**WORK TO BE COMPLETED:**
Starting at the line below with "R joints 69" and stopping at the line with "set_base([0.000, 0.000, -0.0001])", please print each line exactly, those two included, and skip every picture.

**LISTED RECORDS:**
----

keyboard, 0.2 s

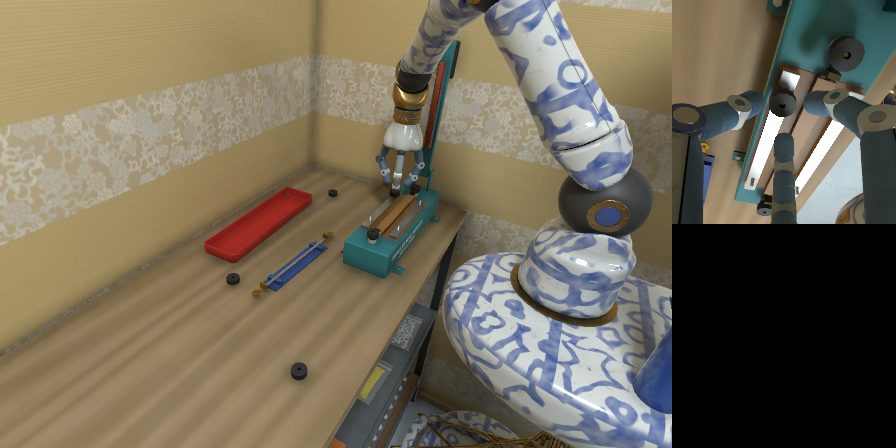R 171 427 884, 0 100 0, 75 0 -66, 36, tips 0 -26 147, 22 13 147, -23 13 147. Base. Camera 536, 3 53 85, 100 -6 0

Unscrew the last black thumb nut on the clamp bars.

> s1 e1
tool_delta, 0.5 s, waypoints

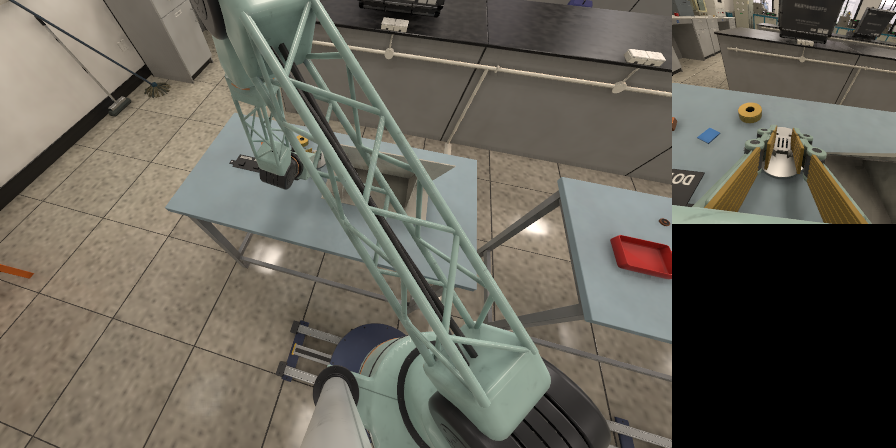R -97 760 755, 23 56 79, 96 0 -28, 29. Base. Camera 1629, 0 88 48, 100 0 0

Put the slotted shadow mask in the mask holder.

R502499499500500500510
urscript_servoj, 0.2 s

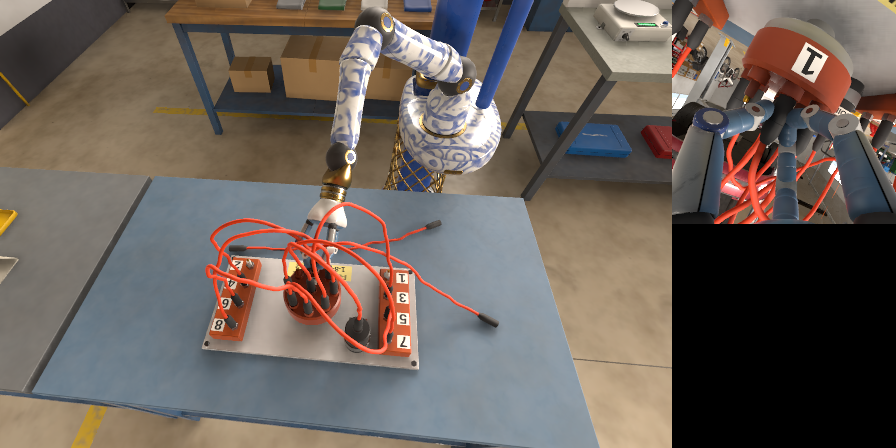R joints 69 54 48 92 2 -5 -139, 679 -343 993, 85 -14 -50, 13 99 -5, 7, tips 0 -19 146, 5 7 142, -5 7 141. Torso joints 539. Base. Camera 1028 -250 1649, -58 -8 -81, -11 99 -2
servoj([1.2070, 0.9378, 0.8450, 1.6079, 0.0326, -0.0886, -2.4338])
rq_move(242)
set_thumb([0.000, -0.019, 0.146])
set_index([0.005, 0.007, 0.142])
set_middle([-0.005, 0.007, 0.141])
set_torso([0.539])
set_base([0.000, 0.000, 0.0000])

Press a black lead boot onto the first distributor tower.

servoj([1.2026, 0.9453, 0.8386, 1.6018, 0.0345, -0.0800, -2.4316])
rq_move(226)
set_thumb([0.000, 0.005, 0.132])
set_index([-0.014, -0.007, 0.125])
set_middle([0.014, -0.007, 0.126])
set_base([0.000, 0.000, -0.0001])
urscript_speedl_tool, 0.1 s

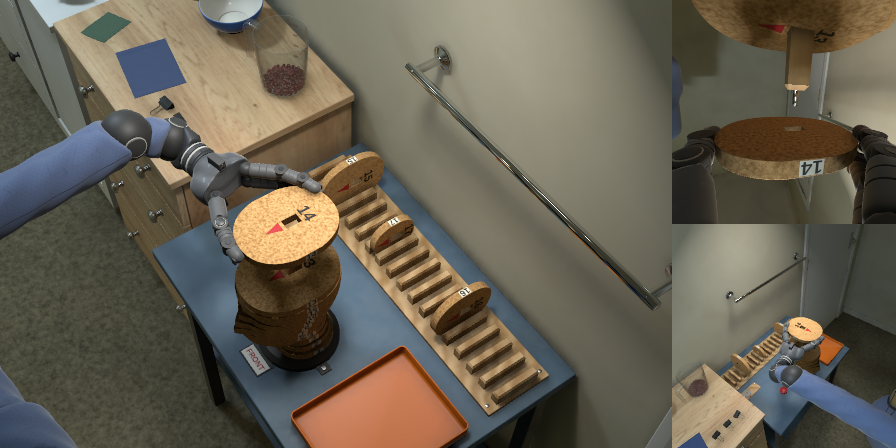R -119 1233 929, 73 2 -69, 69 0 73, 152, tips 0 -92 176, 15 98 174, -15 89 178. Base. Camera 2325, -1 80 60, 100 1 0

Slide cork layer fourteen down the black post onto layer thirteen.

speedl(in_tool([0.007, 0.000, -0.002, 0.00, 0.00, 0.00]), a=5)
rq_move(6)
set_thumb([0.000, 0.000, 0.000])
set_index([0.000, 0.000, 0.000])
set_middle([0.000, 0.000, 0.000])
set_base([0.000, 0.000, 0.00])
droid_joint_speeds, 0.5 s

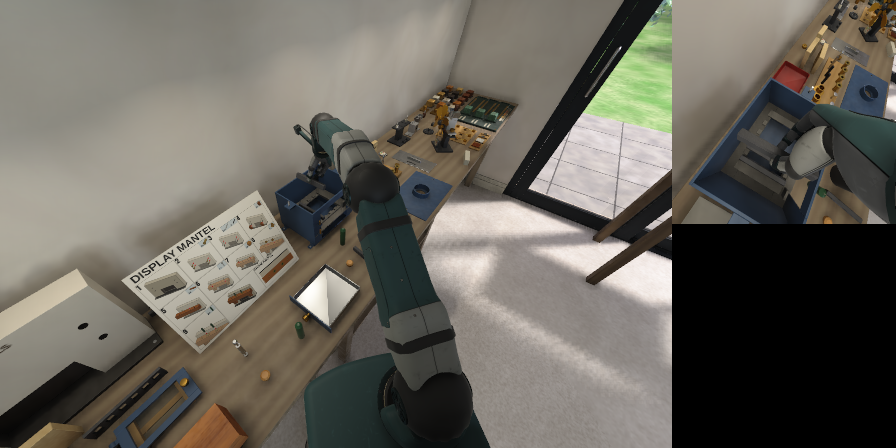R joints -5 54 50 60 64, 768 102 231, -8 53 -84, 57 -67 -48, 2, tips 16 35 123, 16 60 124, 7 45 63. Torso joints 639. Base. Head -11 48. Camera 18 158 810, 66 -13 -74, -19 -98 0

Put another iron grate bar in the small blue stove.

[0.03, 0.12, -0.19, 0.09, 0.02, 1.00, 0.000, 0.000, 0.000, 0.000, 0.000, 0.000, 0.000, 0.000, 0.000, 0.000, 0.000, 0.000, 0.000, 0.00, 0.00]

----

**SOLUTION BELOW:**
R joints 69 54 48 92 2 -5 -139, 679 -343 993, 85 -14 -50, 13 99 -5, 7, tips 0 -19 146, 5 7 142, -5 7 141. Torso joints 539. Base. Camera 1028 -250 1649, -58 -8 -81, -11 99 -2
servoj([1.2070, 0.9378, 0.8450, 1.6079, 0.0326, -0.0886, -2.4338])
rq_move(242)
set_thumb([0.000, -0.019, 0.146])
set_index([0.005, 0.007, 0.142])
set_middle([-0.005, 0.007, 0.141])
set_torso([0.539])
set_base([0.000, 0.000, 0.0000])

Press a black lead boot onto the first distributor tower.

servoj([1.2026, 0.9453, 0.8386, 1.6018, 0.0345, -0.0800, -2.4316])
rq_move(226)
set_thumb([0.000, 0.005, 0.132])
set_index([-0.014, -0.007, 0.125])
set_middle([0.014, -0.007, 0.126])
set_base([0.000, 0.000, -0.0001])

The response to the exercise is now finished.